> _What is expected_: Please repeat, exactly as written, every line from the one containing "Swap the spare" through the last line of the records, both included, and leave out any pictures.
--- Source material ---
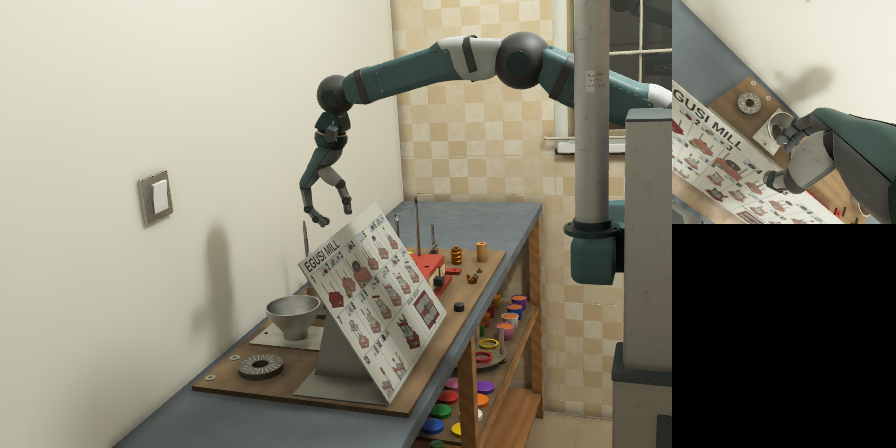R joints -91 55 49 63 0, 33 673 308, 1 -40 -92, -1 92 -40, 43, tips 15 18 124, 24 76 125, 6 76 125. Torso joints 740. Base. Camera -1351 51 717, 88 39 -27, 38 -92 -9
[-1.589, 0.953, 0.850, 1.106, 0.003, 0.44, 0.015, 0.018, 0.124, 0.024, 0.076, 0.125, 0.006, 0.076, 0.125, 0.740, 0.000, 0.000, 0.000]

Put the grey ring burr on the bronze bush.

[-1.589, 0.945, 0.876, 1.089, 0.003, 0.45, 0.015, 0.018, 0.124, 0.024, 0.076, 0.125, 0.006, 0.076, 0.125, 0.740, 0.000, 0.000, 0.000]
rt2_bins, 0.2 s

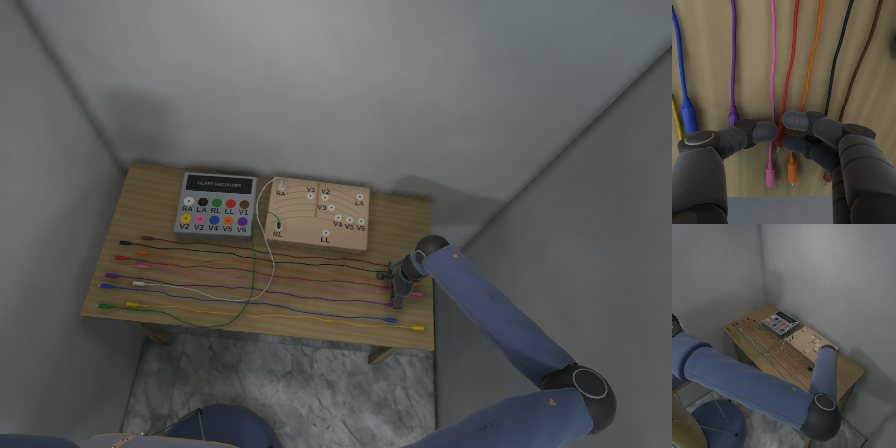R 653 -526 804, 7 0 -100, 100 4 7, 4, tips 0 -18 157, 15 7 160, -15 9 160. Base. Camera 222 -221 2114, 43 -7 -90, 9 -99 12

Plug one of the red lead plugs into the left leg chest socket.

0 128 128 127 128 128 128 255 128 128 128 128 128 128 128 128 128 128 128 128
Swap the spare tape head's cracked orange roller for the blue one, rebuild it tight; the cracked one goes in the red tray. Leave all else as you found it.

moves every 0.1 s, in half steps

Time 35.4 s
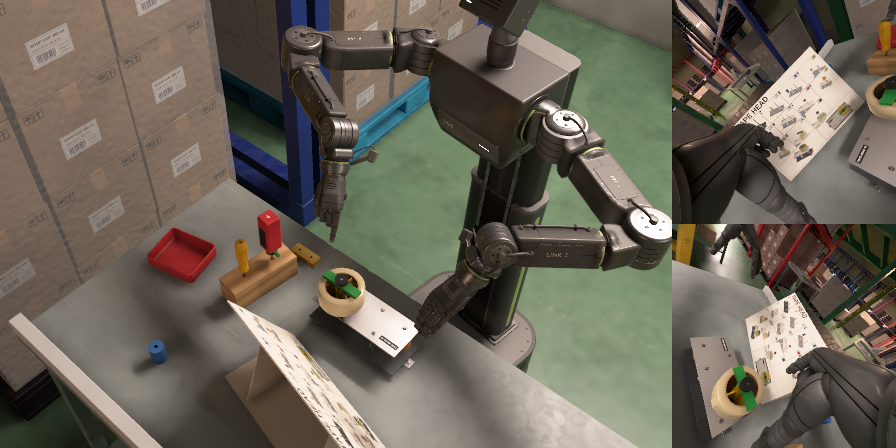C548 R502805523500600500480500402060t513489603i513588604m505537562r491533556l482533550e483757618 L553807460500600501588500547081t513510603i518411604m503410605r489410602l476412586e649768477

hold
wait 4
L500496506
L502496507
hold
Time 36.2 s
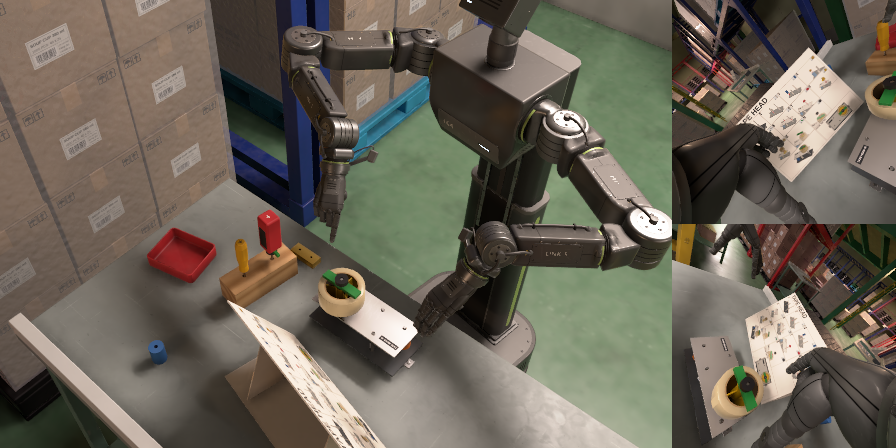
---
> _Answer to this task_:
Swap the spare tape head's cracked orange roller for the blue one, rebuild it tight; the cracked one goes in the red tray. Leave all else as you found it.

moves every 0.1 s, in half steps

Time 35.4 s
C548 R502805523500600500480500402060t513489603i513588604m505537562r491533556l482533550e483757618 L553807460500600501588500547081t513510603i518411604m503410605r489410602l476412586e649768477

hold
wait 4
L500496506
L502496507
hold
Time 36.2 s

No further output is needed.